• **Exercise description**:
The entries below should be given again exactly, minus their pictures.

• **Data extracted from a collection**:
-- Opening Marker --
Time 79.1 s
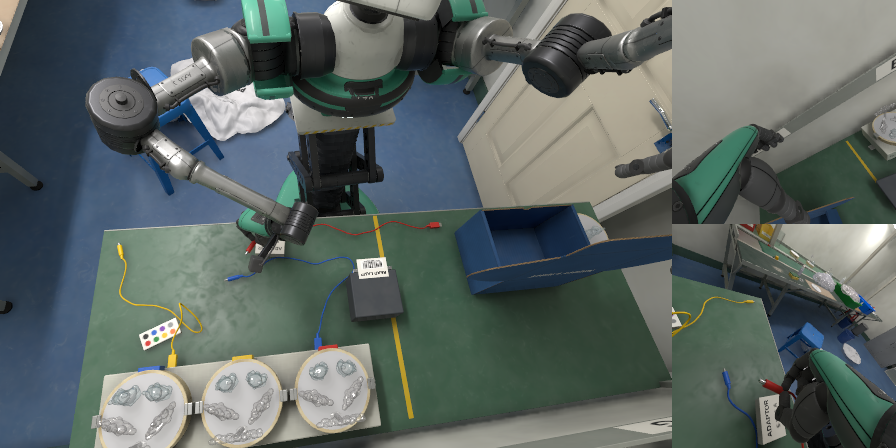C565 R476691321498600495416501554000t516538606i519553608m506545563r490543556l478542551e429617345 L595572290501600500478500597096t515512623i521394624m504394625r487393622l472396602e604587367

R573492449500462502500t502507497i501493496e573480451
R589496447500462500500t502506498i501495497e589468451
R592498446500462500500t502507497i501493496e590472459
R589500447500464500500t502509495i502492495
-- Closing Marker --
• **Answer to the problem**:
Time 79.1 s
C565 R476691321498600495416501554000t516538606i519553608m506545563r490543556l478542551e429617345 L595572290501600500478500597096t515512623i521394624m504394625r487393622l472396602e604587367

R573492449500462502500t502507497i501493496e573480451
R589496447500462500500t502506498i501495497e589468451
R592498446500462500500t502507497i501493496e590472459
R589500447500464500500t502509495i502492495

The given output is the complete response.